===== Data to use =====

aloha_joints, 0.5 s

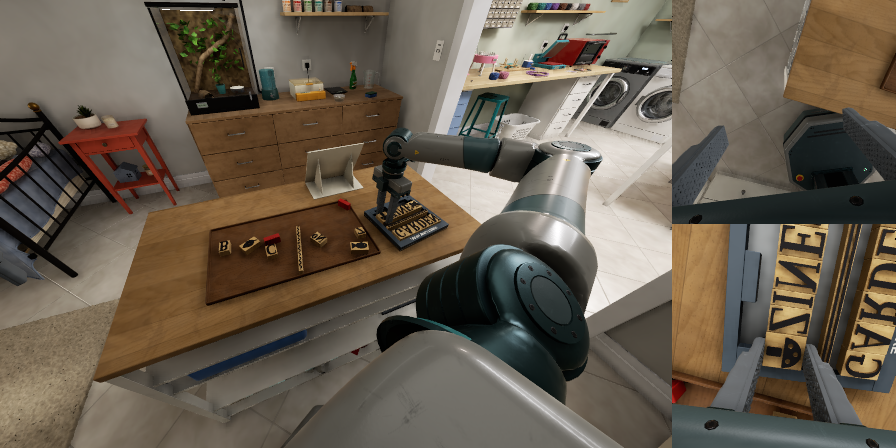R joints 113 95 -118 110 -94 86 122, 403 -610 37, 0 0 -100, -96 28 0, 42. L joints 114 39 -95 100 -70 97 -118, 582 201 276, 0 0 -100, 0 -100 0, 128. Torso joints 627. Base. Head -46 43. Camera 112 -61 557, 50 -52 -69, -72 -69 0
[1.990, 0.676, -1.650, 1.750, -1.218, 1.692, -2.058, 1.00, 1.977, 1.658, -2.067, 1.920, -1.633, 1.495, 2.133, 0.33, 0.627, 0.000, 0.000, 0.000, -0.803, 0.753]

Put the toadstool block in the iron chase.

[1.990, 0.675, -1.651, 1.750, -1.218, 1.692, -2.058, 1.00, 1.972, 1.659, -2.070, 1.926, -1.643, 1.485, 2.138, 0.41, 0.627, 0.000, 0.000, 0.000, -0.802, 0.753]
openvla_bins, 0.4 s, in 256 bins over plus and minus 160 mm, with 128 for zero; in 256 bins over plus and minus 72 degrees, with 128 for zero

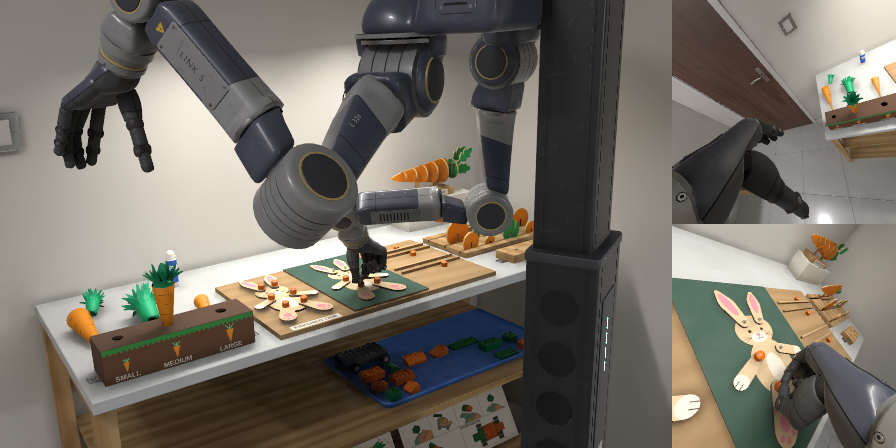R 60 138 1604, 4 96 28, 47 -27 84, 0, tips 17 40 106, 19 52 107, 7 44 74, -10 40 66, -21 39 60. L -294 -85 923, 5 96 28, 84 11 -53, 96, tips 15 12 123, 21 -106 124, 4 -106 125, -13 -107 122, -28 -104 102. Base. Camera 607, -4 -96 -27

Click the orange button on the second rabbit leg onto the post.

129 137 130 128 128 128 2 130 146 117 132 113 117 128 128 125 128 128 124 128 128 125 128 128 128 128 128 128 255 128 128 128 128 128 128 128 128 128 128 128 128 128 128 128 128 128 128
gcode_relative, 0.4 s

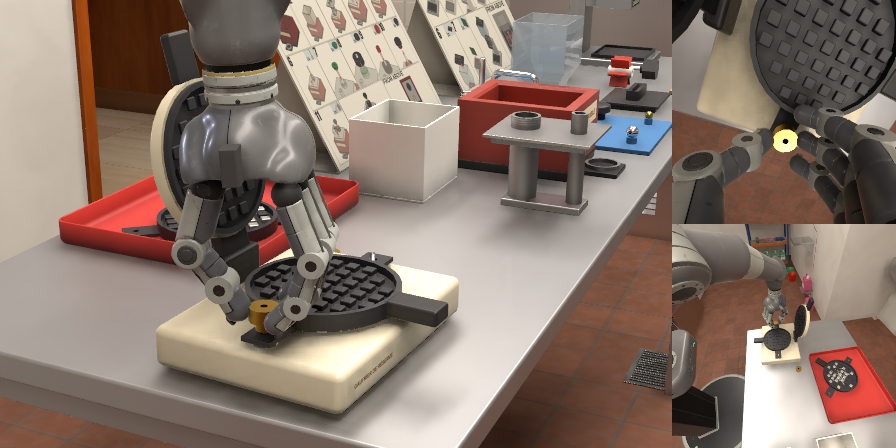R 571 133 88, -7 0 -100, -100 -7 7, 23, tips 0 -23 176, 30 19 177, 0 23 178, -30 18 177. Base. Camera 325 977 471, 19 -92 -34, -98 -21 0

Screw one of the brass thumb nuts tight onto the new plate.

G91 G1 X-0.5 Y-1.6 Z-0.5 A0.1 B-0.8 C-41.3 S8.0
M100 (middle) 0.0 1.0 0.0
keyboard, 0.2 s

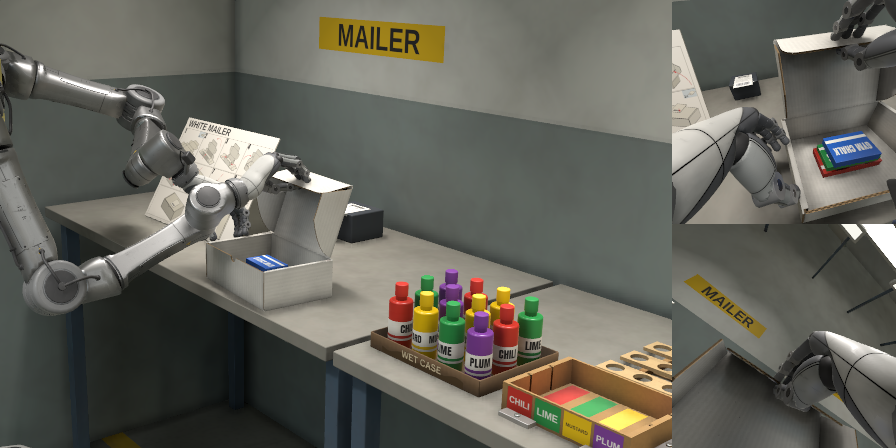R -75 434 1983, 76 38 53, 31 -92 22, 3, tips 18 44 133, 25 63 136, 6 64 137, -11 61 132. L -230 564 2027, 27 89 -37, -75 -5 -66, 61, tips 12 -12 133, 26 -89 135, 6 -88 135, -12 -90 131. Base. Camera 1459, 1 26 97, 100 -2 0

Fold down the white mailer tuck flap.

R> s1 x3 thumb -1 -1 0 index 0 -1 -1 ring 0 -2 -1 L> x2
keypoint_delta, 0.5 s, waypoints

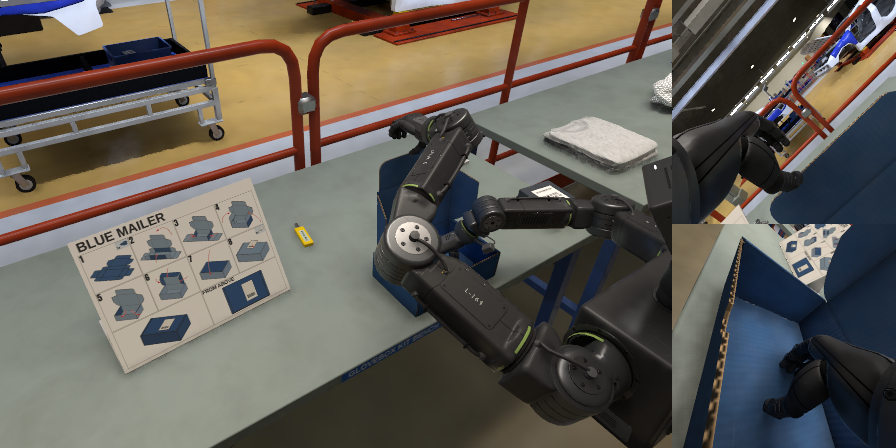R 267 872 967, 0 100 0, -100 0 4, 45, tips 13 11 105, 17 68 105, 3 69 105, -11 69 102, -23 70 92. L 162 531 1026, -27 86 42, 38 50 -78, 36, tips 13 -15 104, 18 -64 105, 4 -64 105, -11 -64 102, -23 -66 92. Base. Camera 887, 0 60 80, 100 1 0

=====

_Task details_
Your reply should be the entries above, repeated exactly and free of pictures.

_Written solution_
aloha_joints, 0.5 s

R joints 113 95 -118 110 -94 86 122, 403 -610 37, 0 0 -100, -96 28 0, 42. L joints 114 39 -95 100 -70 97 -118, 582 201 276, 0 0 -100, 0 -100 0, 128. Torso joints 627. Base. Head -46 43. Camera 112 -61 557, 50 -52 -69, -72 -69 0
[1.990, 0.676, -1.650, 1.750, -1.218, 1.692, -2.058, 1.00, 1.977, 1.658, -2.067, 1.920, -1.633, 1.495, 2.133, 0.33, 0.627, 0.000, 0.000, 0.000, -0.803, 0.753]

Put the toadstool block in the iron chase.

[1.990, 0.675, -1.651, 1.750, -1.218, 1.692, -2.058, 1.00, 1.972, 1.659, -2.070, 1.926, -1.643, 1.485, 2.138, 0.41, 0.627, 0.000, 0.000, 0.000, -0.802, 0.753]
openvla_bins, 0.4 s, in 256 bins over plus and minus 160 mm, with 128 for zero; in 256 bins over plus and minus 72 degrees, with 128 for zero

R 60 138 1604, 4 96 28, 47 -27 84, 0, tips 17 40 106, 19 52 107, 7 44 74, -10 40 66, -21 39 60. L -294 -85 923, 5 96 28, 84 11 -53, 96, tips 15 12 123, 21 -106 124, 4 -106 125, -13 -107 122, -28 -104 102. Base. Camera 607, -4 -96 -27

Click the orange button on the second rabbit leg onto the post.

129 137 130 128 128 128 2 130 146 117 132 113 117 128 128 125 128 128 124 128 128 125 128 128 128 128 128 128 255 128 128 128 128 128 128 128 128 128 128 128 128 128 128 128 128 128 128
gcode_relative, 0.4 s

R 571 133 88, -7 0 -100, -100 -7 7, 23, tips 0 -23 176, 30 19 177, 0 23 178, -30 18 177. Base. Camera 325 977 471, 19 -92 -34, -98 -21 0

Screw one of the brass thumb nuts tight onto the new plate.

G91 G1 X-0.5 Y-1.6 Z-0.5 A0.1 B-0.8 C-41.3 S8.0
M100 (middle) 0.0 1.0 0.0
keyboard, 0.2 s

R -75 434 1983, 76 38 53, 31 -92 22, 3, tips 18 44 133, 25 63 136, 6 64 137, -11 61 132. L -230 564 2027, 27 89 -37, -75 -5 -66, 61, tips 12 -12 133, 26 -89 135, 6 -88 135, -12 -90 131. Base. Camera 1459, 1 26 97, 100 -2 0

Fold down the white mailer tuck flap.

R> s1 x3 thumb -1 -1 0 index 0 -1 -1 ring 0 -2 -1 L> x2
keypoint_delta, 0.5 s, waypoints

R 267 872 967, 0 100 0, -100 0 4, 45, tips 13 11 105, 17 68 105, 3 69 105, -11 69 102, -23 70 92. L 162 531 1026, -27 86 42, 38 50 -78, 36, tips 13 -15 104, 18 -64 105, 4 -64 105, -11 -64 102, -23 -66 92. Base. Camera 887, 0 60 80, 100 1 0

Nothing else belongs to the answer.